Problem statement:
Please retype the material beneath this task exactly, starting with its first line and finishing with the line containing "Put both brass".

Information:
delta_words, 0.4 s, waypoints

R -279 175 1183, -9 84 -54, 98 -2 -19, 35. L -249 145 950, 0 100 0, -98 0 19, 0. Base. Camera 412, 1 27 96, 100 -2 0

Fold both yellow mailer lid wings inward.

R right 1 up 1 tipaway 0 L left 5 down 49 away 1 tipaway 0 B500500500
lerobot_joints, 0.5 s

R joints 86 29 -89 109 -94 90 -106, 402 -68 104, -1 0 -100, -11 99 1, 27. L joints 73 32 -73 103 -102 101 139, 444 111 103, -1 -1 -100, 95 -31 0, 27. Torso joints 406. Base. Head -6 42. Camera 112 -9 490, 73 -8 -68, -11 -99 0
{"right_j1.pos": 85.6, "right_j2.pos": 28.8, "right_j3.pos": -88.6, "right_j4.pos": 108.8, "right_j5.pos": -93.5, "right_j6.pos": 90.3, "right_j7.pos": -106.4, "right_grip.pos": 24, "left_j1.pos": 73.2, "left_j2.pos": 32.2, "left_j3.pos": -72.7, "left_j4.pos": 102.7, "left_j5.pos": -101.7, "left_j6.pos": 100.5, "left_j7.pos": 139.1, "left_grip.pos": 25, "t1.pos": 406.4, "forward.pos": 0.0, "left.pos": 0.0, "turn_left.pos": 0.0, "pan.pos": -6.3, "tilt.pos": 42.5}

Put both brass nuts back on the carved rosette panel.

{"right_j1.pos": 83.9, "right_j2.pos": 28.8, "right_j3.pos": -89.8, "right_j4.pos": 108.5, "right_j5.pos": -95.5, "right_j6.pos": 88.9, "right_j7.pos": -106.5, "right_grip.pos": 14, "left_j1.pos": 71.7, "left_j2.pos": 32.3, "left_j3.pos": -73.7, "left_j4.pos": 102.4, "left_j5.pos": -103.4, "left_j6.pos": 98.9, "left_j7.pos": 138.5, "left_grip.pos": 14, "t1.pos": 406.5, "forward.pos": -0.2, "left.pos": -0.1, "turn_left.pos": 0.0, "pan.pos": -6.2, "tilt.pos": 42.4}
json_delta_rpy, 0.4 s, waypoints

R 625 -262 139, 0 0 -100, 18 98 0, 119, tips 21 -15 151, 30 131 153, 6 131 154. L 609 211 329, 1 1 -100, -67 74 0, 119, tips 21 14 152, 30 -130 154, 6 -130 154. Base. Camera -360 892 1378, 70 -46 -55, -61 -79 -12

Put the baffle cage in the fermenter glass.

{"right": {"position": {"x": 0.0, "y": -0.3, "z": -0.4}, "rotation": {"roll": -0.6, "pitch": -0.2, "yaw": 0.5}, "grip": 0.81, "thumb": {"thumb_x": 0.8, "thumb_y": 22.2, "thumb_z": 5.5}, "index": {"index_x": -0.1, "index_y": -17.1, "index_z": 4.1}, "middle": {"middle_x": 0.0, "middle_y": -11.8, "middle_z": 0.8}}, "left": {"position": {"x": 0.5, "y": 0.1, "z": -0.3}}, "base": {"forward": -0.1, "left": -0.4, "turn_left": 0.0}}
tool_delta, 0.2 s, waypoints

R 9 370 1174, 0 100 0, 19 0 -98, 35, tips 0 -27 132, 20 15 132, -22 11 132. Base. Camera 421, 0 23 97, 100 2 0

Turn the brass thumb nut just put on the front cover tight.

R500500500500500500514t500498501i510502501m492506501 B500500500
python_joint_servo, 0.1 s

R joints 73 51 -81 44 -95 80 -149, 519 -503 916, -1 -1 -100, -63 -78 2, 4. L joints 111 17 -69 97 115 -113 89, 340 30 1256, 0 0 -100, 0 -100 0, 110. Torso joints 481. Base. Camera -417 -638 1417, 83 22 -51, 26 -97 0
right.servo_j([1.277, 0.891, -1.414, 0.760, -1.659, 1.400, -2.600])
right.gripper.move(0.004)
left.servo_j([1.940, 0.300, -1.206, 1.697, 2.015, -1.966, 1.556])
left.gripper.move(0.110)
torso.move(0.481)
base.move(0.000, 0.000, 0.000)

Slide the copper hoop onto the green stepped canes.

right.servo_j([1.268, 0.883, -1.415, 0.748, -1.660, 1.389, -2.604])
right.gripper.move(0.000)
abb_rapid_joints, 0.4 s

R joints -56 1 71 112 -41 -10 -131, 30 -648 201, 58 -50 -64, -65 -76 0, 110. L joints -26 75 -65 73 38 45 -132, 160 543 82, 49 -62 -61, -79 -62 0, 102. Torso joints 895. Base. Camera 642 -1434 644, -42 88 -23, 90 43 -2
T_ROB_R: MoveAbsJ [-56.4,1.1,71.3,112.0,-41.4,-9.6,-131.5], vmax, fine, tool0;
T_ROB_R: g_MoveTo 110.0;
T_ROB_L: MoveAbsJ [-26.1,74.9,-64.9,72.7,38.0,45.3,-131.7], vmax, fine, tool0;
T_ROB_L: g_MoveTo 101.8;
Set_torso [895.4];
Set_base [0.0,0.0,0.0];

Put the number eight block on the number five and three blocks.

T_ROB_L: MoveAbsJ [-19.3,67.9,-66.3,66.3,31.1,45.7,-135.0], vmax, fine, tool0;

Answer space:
delta_words, 0.4 s, waypoints

R -279 175 1183, -9 84 -54, 98 -2 -19, 35. L -249 145 950, 0 100 0, -98 0 19, 0. Base. Camera 412, 1 27 96, 100 -2 0

Fold both yellow mailer lid wings inward.

R right 1 up 1 tipaway 0 L left 5 down 49 away 1 tipaway 0 B500500500
lerobot_joints, 0.5 s

R joints 86 29 -89 109 -94 90 -106, 402 -68 104, -1 0 -100, -11 99 1, 27. L joints 73 32 -73 103 -102 101 139, 444 111 103, -1 -1 -100, 95 -31 0, 27. Torso joints 406. Base. Head -6 42. Camera 112 -9 490, 73 -8 -68, -11 -99 0
{"right_j1.pos": 85.6, "right_j2.pos": 28.8, "right_j3.pos": -88.6, "right_j4.pos": 108.8, "right_j5.pos": -93.5, "right_j6.pos": 90.3, "right_j7.pos": -106.4, "right_grip.pos": 24, "left_j1.pos": 73.2, "left_j2.pos": 32.2, "left_j3.pos": -72.7, "left_j4.pos": 102.7, "left_j5.pos": -101.7, "left_j6.pos": 100.5, "left_j7.pos": 139.1, "left_grip.pos": 25, "t1.pos": 406.4, "forward.pos": 0.0, "left.pos": 0.0, "turn_left.pos": 0.0, "pan.pos": -6.3, "tilt.pos": 42.5}

Put both brass nuts back on the carved rosette panel.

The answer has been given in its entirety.